Polyxena turned her head and kissed Hecuba’s cheek. “I will, Mother. Now I take my leave of you all, whom I love.” Tears traced themselves down her cheeks.
“Come!” The two soldiers grabbed both of her arms and steered her outside.
Hecuba and I followed, as did Andromache and Polyxena’s sisters. No one stayed behind.
The tumulus of Achilles was only a short distance from the Greek ships. It reared toward the sky, its soil already covered with grass and flowers. Achilles had died long enough ago for the meadow to begin reclaiming it.
Someday this will be fl
at, I thought. Storms will beat upon it, wear it away, and shepherds will let their sheep feed on the grass. The tumulus of Achilles will shrink and shrivel and melt away. And Troy will be likewise. The mound where it was—I glanced toward the place, where now the smoke was barely rising—will disappear.
An altar had been set up before the tumulus—a heap of stones with a flat stone atop it. A fire was burning before it, as if that would cleanse the foul murder shortly to take place.
Lined up on one side were Agamemnon, Menelaus, and all of the Greek leaders. Of course they would be here to witness it. There was no bloodshed they did not wish to participate in, to relish.
Agamemnon spoke of appeasing the gods and needing a safe passage home. He spoke of the similar sacrifice he had offered to enable the ships to cross.
“And you’ve not yet paid for that sacrifice!” screamed Cassandra. “But you will!”
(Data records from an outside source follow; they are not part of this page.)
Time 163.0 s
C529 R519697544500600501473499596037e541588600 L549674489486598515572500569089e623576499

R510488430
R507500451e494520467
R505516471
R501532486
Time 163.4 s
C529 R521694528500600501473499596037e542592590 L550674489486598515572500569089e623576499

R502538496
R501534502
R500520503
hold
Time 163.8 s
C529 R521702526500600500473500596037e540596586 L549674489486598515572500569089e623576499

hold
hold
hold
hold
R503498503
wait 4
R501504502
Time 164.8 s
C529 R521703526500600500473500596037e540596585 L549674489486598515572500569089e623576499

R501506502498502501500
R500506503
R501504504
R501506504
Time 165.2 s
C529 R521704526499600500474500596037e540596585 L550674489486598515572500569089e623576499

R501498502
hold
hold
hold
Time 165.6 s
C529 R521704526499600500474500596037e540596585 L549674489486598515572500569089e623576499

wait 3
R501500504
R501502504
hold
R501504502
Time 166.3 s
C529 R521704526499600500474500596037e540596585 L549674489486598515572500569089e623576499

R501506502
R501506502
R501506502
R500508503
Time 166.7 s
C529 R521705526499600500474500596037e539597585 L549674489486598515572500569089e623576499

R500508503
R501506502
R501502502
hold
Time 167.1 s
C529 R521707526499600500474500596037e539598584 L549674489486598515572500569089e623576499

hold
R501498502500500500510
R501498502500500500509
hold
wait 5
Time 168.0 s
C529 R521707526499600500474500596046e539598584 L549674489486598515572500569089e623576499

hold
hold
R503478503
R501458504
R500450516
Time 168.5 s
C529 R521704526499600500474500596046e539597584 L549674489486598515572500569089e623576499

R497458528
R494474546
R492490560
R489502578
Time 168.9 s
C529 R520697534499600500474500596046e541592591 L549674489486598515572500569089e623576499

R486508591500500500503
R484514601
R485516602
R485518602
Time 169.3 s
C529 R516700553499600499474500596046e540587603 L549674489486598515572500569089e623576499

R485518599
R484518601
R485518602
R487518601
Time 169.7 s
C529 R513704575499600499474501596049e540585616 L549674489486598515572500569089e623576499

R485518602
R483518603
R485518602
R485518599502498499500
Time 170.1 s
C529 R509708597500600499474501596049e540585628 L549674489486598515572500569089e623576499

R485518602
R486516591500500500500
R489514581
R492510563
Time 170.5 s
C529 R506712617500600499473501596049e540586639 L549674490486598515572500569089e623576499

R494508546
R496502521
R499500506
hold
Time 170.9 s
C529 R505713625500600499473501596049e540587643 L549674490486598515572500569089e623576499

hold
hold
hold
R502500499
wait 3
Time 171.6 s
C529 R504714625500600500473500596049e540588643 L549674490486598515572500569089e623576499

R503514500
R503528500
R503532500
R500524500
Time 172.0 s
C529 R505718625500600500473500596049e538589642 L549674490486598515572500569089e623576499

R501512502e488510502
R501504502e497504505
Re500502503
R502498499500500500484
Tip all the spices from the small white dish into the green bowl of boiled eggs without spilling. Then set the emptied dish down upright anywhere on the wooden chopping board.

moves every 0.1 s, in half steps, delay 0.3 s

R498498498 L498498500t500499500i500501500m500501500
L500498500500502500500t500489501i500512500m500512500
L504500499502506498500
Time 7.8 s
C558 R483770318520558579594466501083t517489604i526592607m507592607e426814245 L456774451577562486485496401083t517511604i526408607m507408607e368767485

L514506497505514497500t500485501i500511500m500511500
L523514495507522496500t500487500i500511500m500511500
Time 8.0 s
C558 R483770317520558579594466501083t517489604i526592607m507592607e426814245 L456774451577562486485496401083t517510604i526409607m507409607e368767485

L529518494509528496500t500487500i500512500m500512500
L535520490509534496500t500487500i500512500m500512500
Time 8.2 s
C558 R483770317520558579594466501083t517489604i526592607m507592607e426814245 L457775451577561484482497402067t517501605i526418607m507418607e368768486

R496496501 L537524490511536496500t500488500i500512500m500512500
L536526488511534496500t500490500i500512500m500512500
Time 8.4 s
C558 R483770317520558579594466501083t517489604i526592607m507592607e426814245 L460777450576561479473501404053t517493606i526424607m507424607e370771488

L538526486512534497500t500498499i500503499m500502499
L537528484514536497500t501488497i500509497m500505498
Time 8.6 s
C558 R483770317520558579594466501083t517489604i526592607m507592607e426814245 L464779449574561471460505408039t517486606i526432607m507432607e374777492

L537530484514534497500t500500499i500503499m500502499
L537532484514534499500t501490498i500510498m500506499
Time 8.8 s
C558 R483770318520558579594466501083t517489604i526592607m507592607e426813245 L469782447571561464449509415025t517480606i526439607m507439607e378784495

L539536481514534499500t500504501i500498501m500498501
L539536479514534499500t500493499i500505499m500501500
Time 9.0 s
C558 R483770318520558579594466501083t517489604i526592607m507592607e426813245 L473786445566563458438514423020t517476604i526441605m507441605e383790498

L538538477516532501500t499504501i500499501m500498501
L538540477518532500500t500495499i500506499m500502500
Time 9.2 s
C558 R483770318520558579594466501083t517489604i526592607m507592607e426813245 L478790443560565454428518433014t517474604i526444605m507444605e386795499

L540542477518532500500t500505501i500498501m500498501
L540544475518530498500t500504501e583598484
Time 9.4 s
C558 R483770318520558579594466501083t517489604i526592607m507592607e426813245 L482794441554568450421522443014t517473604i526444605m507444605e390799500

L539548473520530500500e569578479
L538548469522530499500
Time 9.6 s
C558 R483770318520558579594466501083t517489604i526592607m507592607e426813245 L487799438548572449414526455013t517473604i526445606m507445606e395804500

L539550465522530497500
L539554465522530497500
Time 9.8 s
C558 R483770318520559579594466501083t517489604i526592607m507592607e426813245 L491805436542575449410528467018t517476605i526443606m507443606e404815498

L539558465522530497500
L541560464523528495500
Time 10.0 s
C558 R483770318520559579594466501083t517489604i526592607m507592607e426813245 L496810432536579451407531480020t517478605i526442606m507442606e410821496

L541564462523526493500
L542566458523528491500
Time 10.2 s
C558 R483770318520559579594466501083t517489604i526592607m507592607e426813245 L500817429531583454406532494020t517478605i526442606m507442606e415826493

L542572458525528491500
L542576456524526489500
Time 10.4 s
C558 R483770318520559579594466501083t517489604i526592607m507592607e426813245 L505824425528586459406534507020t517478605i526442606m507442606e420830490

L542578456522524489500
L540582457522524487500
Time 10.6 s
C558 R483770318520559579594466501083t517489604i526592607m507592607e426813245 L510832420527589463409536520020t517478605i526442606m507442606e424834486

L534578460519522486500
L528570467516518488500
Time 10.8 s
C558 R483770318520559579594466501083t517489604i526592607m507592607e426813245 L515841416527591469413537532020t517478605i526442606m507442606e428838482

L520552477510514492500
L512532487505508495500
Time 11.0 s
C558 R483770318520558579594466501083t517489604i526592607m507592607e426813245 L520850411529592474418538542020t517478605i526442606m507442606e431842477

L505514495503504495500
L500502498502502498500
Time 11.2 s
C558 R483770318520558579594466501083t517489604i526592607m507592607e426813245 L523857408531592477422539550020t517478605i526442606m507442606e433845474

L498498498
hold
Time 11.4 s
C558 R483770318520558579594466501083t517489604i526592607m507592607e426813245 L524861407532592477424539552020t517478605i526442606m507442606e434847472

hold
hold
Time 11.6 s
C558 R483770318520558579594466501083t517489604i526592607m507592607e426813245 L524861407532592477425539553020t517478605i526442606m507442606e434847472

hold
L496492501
Agamemnon gave a discreet cough and soldiers apprehended her and hustled her away. Now I saw her twin, Helenus, bowing his head and looking ashamed, standing with his captors. I also saw Antenor, misery written on his face, and his wife Theano, standing before him.
They led Polyxena to the altar. “My tomb,” she said. “It is all arranged?”
Antenor made a gesture. “Yes, my child. It is as near to Troy as possible. I have seen to that.”
I expected her to castigate him as a traitor, cooperating with the Greeks. But she was past that. “I thank you,” she said. “And you will tend it?”
“Someone will,” he said. “I may not be allowed to remain here. But I promise it shall be tended.”
“And not by the same person tending Achilles’s mound here? I want no part of him. Hands that touch his tomb may not touch mine.”
“Princess, I promise,” he said. Sobs cut off his voice.
“Proceed!” ordered Neoptolemus. Several strapping soldiers stepped up.
“Need we so many?” asked Polyxena.
“To convey you,” said Neoptolemus. He addressed the silent mound. “Father! As you have commanded, we have brought you the princess Polyxena. She will shed her blood here on your tomb. And you will then free us of your wrath!”